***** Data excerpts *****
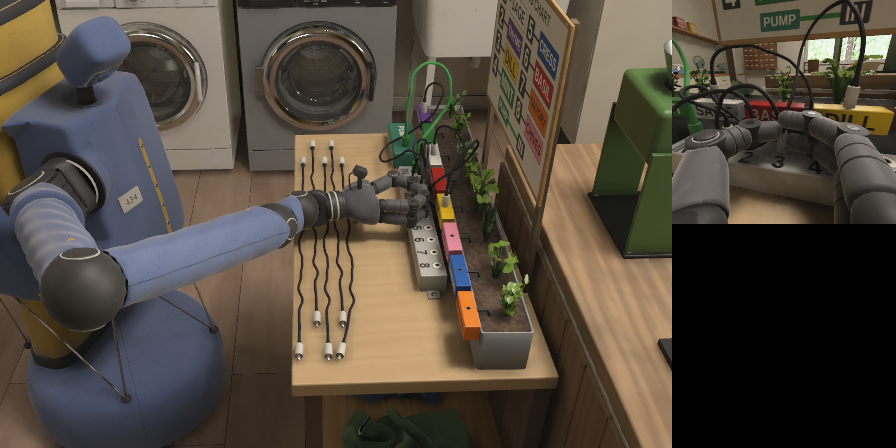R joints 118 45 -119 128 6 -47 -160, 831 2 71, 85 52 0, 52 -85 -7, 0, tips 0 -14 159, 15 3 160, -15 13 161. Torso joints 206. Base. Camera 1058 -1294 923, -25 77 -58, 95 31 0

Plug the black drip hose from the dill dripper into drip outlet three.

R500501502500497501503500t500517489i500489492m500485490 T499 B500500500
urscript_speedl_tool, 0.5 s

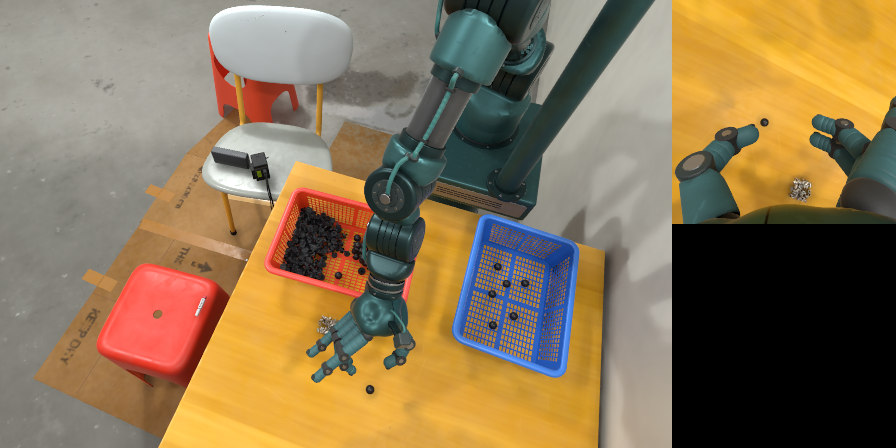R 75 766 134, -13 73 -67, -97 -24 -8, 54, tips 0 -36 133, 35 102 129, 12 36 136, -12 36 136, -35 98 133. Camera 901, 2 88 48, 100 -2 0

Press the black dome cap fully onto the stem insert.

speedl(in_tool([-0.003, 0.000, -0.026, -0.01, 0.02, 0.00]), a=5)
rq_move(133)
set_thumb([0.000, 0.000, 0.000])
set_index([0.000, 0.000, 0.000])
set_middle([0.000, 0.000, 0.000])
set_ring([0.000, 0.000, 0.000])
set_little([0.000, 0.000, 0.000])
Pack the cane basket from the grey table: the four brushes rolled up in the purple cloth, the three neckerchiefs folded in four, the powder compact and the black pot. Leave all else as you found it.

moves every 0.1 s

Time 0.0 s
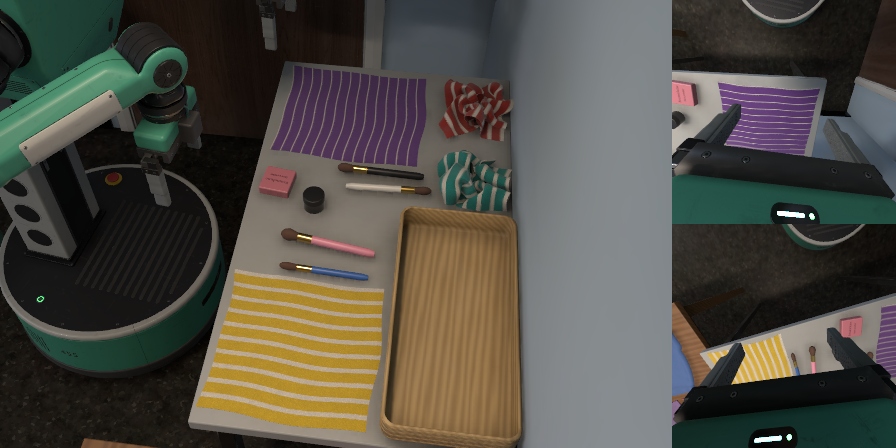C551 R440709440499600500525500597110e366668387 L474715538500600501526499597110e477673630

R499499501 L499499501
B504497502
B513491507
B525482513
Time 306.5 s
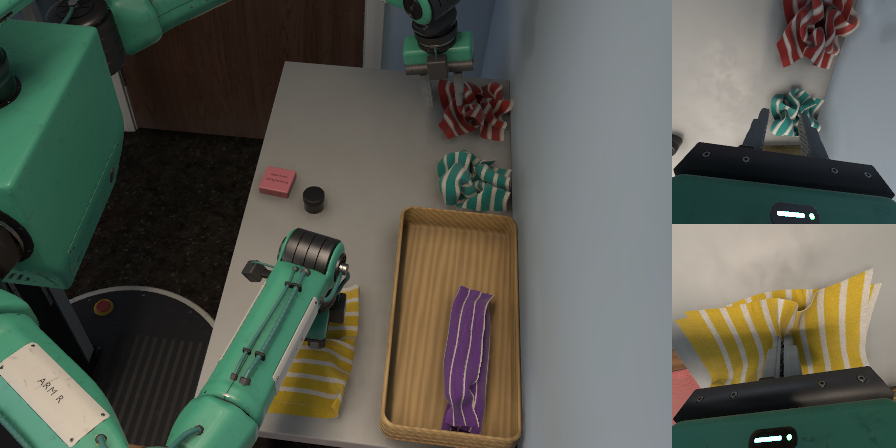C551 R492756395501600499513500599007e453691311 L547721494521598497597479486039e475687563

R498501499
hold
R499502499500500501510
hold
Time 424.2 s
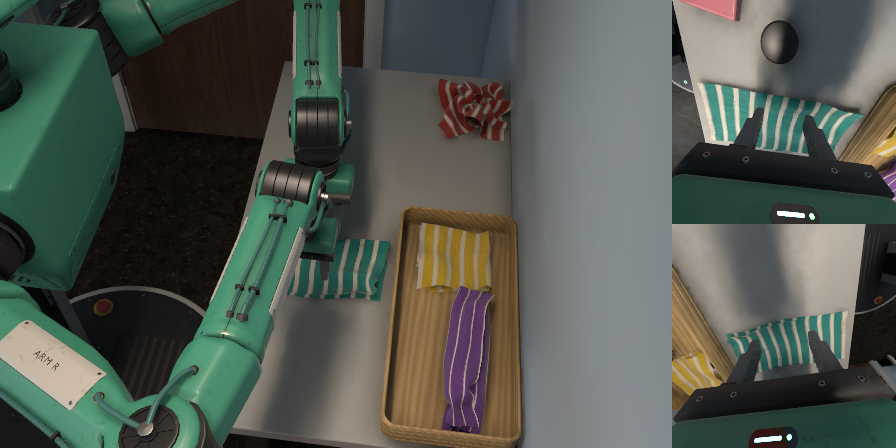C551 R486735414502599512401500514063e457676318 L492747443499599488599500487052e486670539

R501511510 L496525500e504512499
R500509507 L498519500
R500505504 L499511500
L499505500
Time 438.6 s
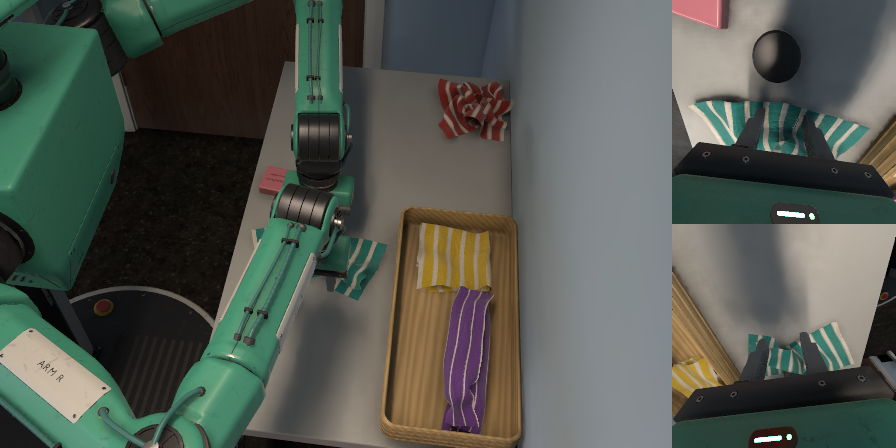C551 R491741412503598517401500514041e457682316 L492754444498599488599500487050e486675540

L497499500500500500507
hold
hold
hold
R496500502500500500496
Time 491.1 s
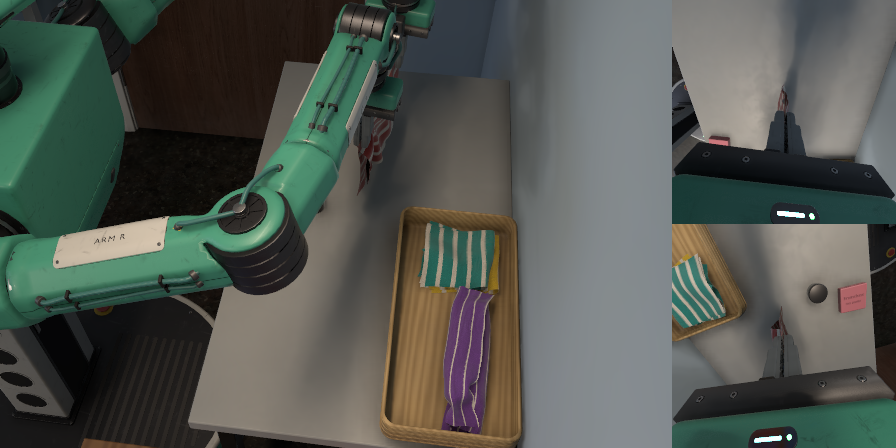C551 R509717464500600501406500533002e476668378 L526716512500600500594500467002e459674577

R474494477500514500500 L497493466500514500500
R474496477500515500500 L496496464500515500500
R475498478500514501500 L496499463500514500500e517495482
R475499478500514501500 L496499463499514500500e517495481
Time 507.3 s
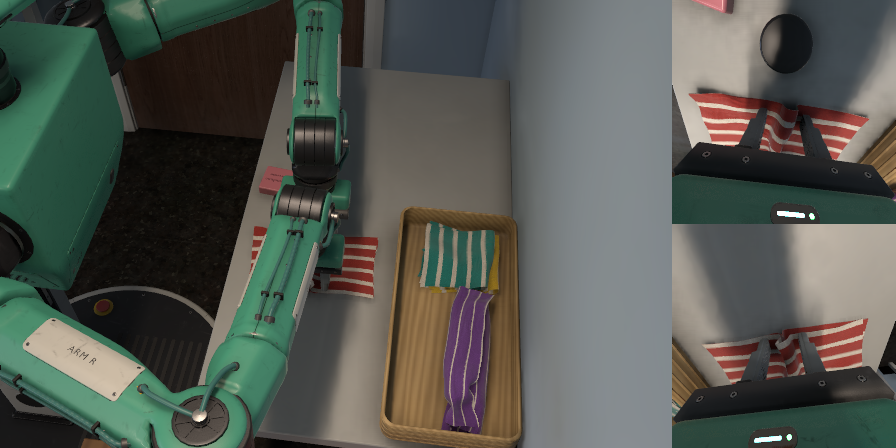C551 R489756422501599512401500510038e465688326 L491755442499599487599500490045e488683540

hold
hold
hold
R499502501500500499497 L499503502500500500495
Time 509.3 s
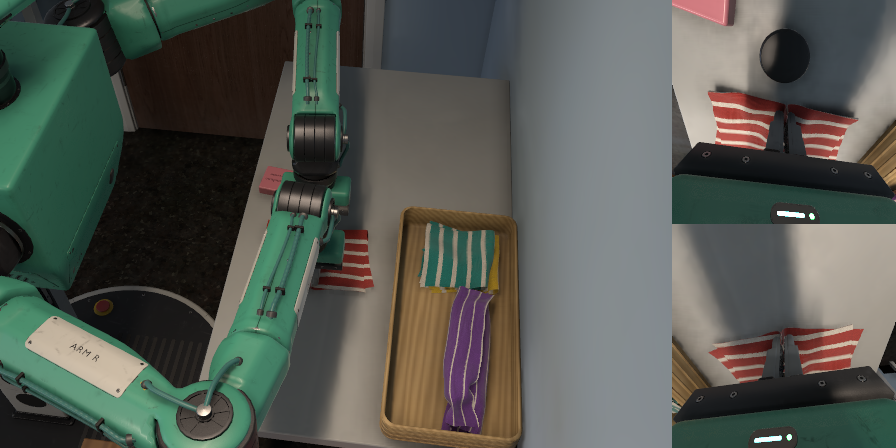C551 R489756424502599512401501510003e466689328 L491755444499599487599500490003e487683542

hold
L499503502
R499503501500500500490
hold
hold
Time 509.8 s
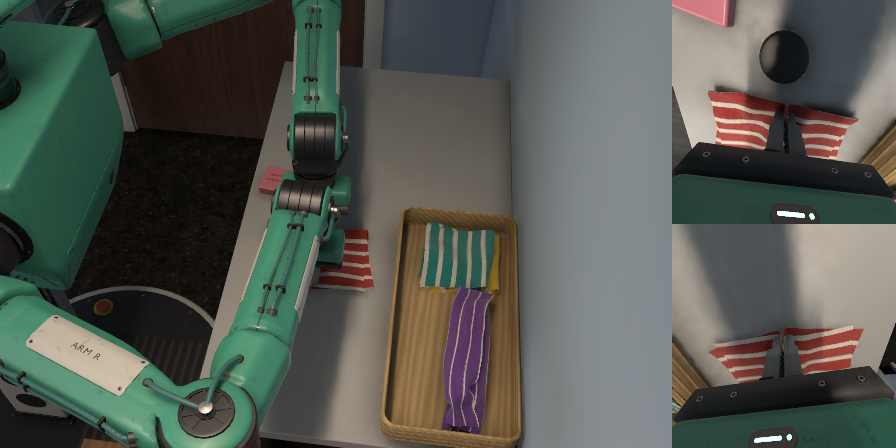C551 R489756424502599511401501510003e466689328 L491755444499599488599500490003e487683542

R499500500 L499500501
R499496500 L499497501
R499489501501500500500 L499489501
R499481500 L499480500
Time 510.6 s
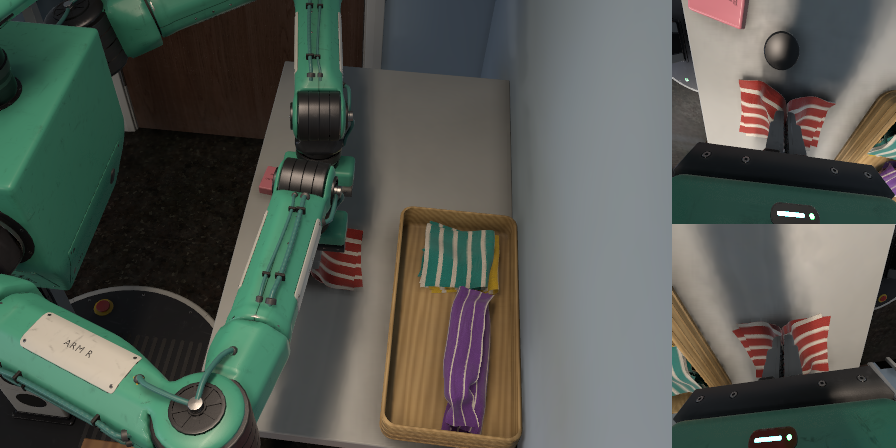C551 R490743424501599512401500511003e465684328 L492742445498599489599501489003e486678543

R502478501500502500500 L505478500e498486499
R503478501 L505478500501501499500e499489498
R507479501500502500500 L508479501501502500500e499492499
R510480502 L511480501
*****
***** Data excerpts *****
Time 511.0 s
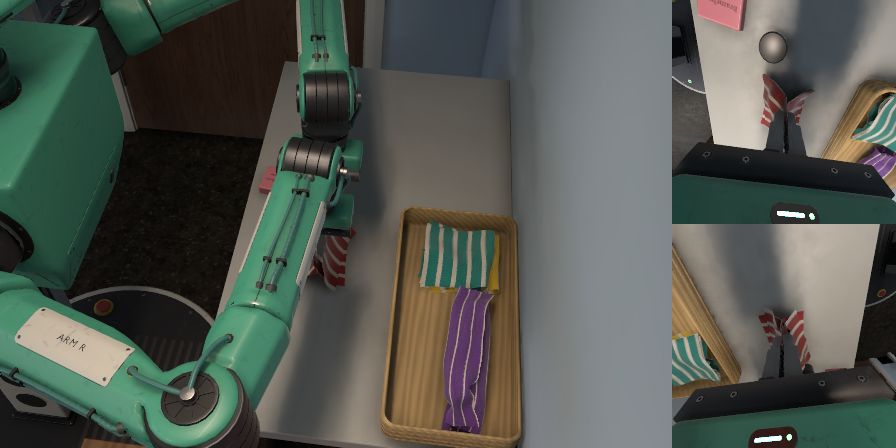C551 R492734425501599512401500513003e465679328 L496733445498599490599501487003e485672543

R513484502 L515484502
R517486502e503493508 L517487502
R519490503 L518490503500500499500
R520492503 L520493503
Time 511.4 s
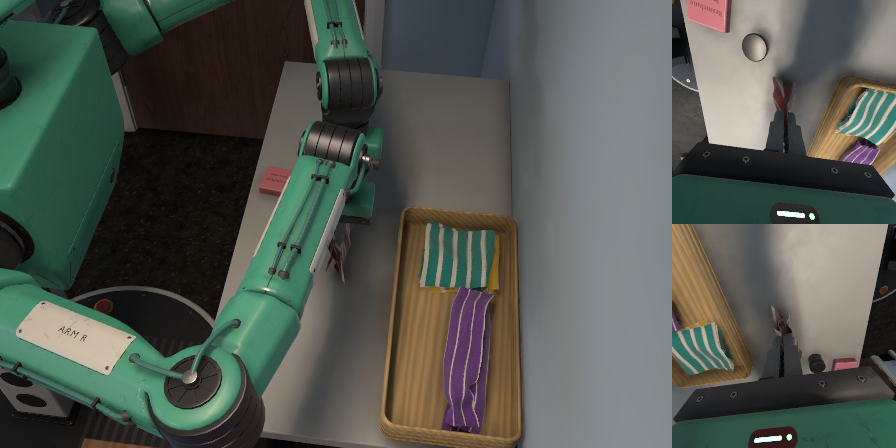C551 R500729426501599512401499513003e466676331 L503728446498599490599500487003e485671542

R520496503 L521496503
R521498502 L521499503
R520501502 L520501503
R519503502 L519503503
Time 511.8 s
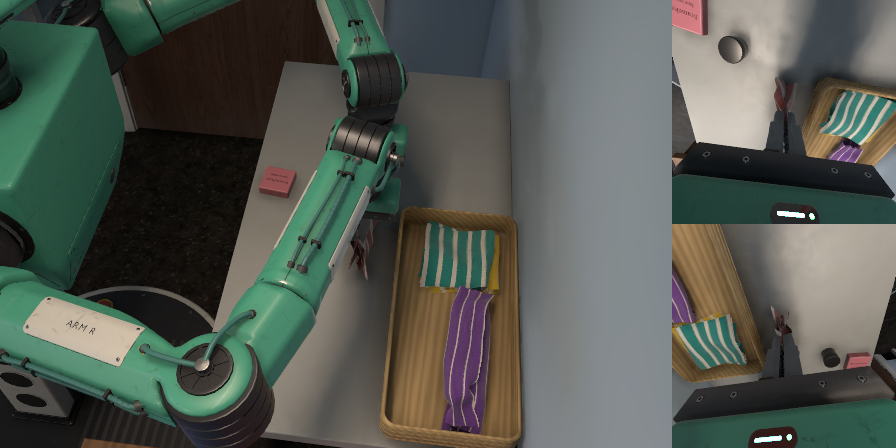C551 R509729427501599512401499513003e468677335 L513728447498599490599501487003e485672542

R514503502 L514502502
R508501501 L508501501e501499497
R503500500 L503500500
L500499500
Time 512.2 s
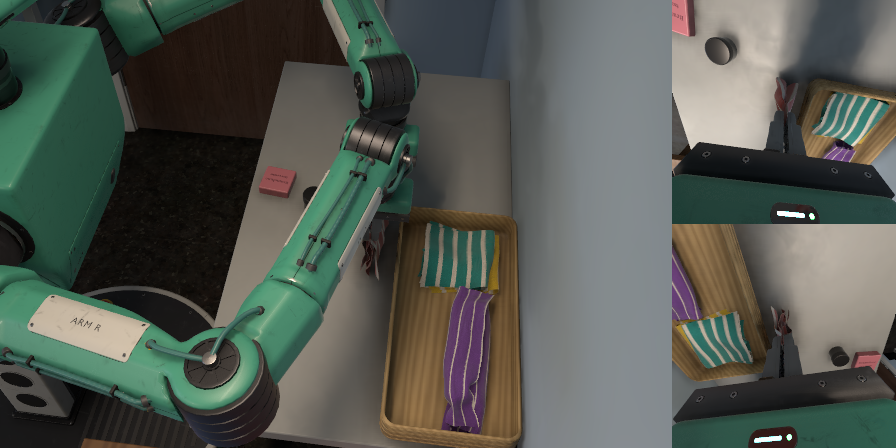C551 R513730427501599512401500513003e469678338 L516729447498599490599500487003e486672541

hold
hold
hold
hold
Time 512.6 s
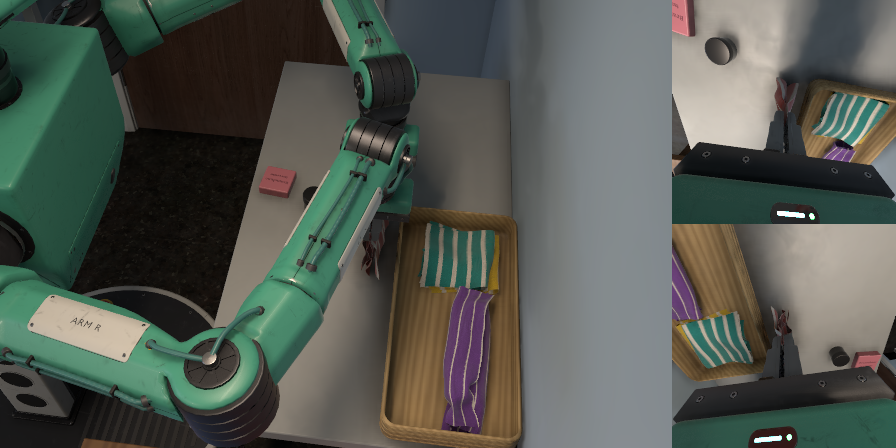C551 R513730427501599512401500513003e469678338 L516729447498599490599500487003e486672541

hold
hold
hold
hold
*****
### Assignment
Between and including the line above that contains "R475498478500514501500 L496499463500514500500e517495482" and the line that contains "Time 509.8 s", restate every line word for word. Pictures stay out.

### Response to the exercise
R475498478500514501500 L496499463500514500500e517495482
R475499478500514501500 L496499463499514500500e517495481
Time 507.3 s
C551 R489756422501599512401500510038e465688326 L491755442499599487599500490045e488683540

hold
hold
hold
R499502501500500499497 L499503502500500500495
Time 509.3 s
C551 R489756424502599512401501510003e466689328 L491755444499599487599500490003e487683542

hold
L499503502
R499503501500500500490
hold
hold
Time 509.8 s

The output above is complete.